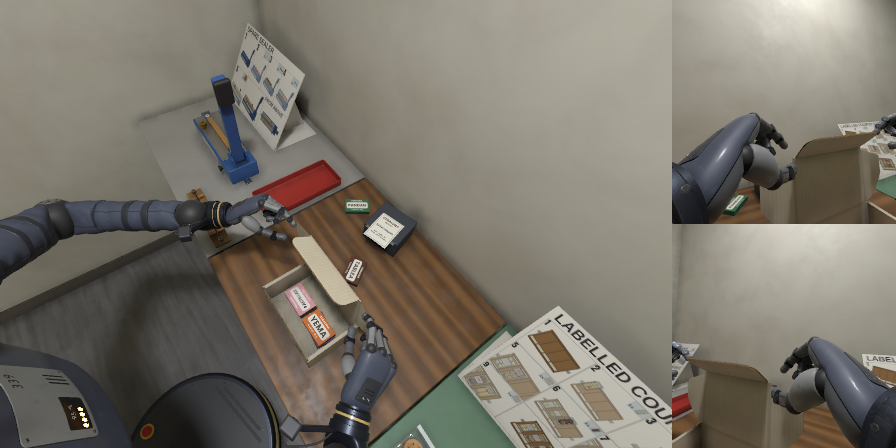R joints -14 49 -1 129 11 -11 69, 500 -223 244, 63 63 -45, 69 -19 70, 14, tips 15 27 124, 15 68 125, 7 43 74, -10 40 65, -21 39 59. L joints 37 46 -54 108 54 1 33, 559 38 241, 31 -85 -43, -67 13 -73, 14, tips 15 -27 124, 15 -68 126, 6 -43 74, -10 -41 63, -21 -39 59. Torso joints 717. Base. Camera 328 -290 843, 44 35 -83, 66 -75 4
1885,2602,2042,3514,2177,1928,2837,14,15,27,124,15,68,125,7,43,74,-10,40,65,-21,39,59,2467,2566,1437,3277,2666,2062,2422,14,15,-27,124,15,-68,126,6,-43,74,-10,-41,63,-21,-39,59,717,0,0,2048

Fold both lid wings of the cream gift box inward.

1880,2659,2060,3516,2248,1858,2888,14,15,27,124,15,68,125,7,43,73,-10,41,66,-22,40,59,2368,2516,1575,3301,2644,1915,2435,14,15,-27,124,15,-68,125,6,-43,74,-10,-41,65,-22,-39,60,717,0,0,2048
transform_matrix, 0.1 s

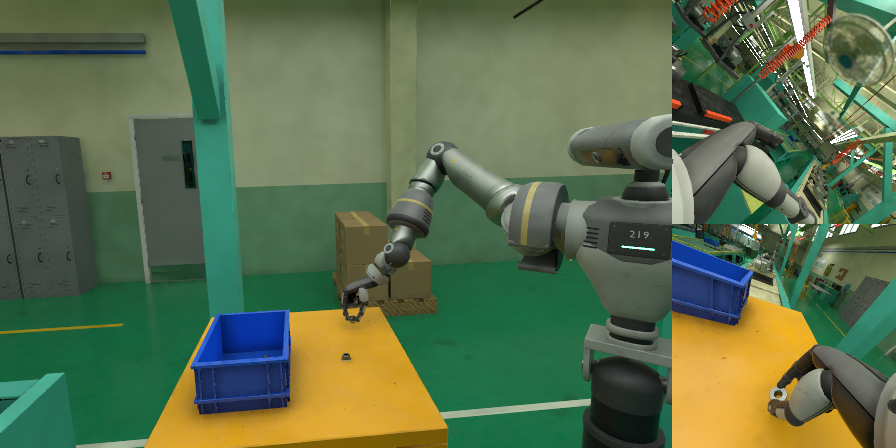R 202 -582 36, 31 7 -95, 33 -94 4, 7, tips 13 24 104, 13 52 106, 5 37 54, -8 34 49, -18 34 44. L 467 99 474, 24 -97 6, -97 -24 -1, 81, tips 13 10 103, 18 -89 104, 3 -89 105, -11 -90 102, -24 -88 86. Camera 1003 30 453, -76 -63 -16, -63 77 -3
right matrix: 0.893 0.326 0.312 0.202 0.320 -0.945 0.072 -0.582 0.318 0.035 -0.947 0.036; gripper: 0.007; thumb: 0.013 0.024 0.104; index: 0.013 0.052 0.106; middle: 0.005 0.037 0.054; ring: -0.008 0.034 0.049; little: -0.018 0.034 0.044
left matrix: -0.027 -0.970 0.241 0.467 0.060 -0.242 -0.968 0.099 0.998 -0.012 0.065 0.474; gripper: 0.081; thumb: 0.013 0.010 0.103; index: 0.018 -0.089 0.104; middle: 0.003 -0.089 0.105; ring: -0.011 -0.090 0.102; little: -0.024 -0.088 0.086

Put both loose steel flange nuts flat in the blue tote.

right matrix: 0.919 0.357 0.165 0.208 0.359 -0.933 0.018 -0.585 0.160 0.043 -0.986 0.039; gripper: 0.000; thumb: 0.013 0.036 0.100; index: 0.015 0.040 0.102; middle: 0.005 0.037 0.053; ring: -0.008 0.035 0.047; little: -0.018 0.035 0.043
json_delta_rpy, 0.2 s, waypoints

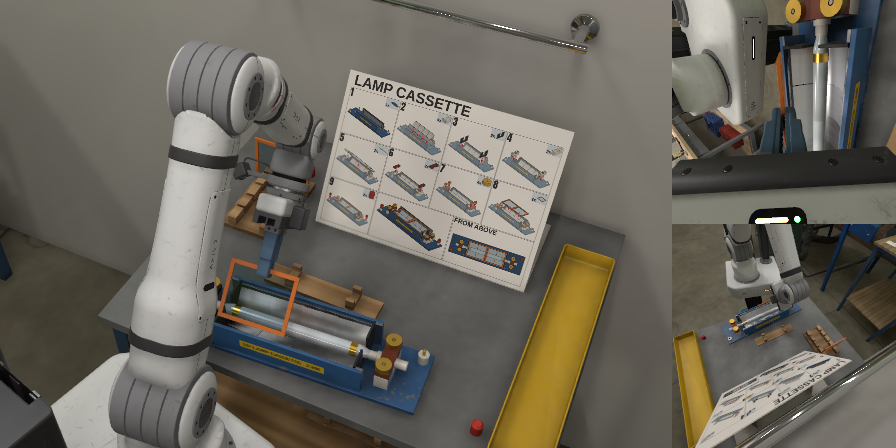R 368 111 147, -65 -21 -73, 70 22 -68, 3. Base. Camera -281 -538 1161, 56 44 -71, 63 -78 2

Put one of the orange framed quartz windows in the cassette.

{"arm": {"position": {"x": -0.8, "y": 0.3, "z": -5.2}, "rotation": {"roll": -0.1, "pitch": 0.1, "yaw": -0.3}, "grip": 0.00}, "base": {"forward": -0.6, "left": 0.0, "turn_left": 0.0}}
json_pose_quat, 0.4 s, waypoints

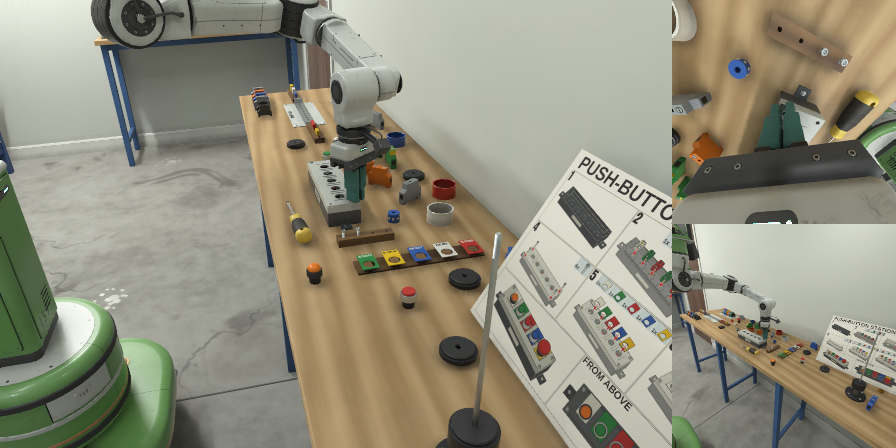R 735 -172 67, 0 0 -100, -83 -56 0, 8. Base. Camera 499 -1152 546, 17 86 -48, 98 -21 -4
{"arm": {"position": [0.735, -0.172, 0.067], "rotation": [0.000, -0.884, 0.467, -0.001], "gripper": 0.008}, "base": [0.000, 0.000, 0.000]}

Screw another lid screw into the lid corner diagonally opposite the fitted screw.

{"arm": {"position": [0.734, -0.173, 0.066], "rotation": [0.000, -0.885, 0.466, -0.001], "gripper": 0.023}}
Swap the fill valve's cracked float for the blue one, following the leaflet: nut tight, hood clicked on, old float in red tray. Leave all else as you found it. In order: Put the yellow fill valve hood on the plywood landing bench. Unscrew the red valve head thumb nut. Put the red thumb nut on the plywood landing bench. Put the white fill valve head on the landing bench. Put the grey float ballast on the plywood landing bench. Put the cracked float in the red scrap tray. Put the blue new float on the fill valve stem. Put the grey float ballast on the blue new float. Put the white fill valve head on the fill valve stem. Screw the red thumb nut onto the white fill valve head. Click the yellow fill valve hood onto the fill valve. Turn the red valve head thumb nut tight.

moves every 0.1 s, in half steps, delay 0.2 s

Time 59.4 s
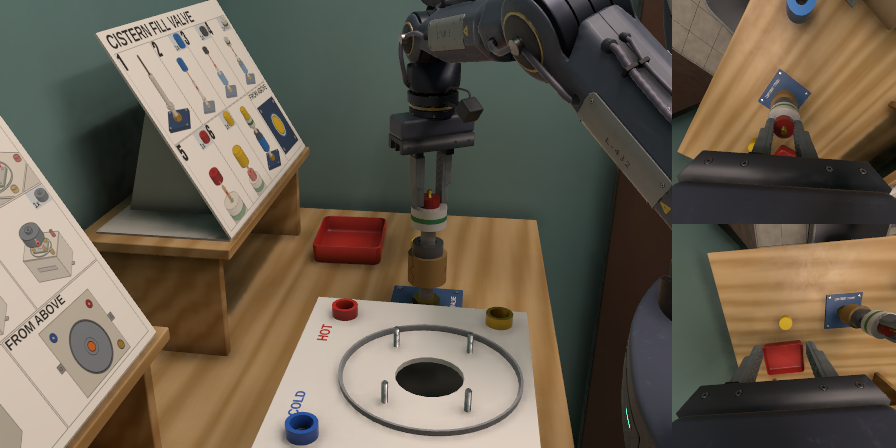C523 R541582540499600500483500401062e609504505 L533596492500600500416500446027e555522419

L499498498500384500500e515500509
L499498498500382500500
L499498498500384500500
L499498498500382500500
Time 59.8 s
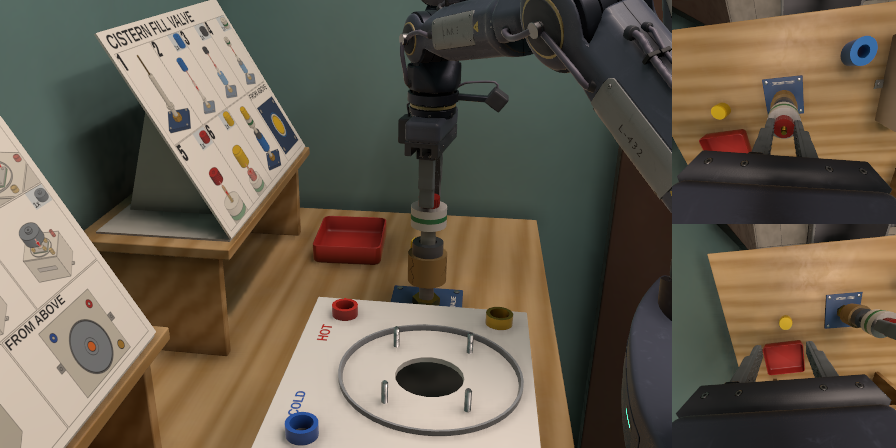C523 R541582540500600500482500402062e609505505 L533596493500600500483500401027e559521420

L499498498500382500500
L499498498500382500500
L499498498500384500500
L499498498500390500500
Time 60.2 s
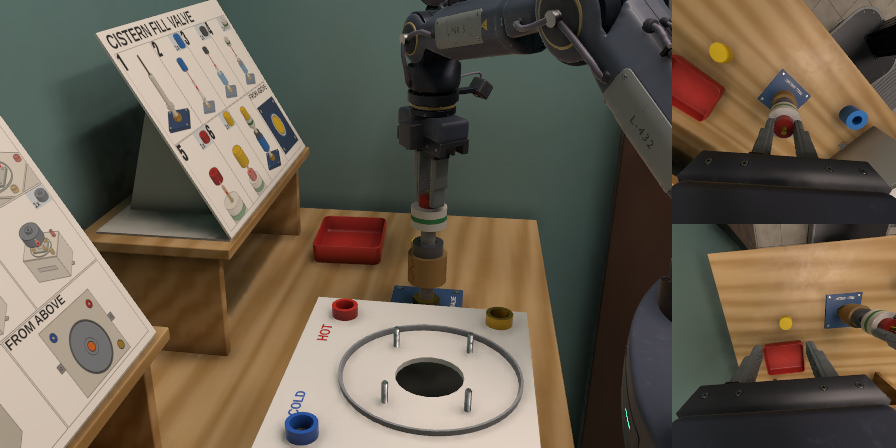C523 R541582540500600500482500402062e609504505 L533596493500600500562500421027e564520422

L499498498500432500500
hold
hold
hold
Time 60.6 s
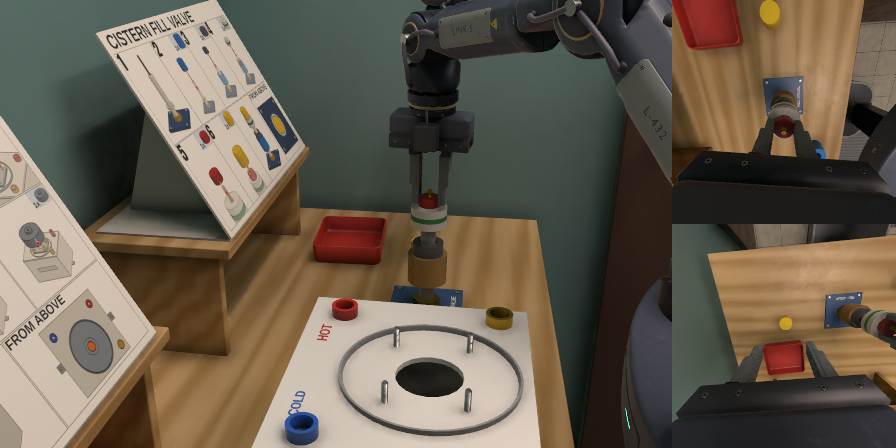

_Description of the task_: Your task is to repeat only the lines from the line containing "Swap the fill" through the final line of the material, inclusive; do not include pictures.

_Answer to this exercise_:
Swap the fill valve's cracked float for the blue one, following the leaflet: nut tight, hood clicked on, old float in red tray. Leave all else as you found it. In order: Put the yellow fill valve hood on the plywood landing bench. Unscrew the red valve head thumb nut. Put the red thumb nut on the plywood landing bench. Put the white fill valve head on the landing bench. Put the grey float ballast on the plywood landing bench. Put the cracked float in the red scrap tray. Put the blue new float on the fill valve stem. Put the grey float ballast on the blue new float. Put the white fill valve head on the fill valve stem. Screw the red thumb nut onto the white fill valve head. Click the yellow fill valve hood onto the fill valve. Turn the red valve head thumb nut tight.

moves every 0.1 s, in half steps, delay 0.2 s

Time 59.4 s
C523 R541582540499600500483500401062e609504505 L533596492500600500416500446027e555522419

L499498498500384500500e515500509
L499498498500382500500
L499498498500384500500
L499498498500382500500
Time 59.8 s
C523 R541582540500600500482500402062e609505505 L533596493500600500483500401027e559521420

L499498498500382500500
L499498498500382500500
L499498498500384500500
L499498498500390500500
Time 60.2 s
C523 R541582540500600500482500402062e609504505 L533596493500600500562500421027e564520422

L499498498500432500500
hold
hold
hold
Time 60.6 s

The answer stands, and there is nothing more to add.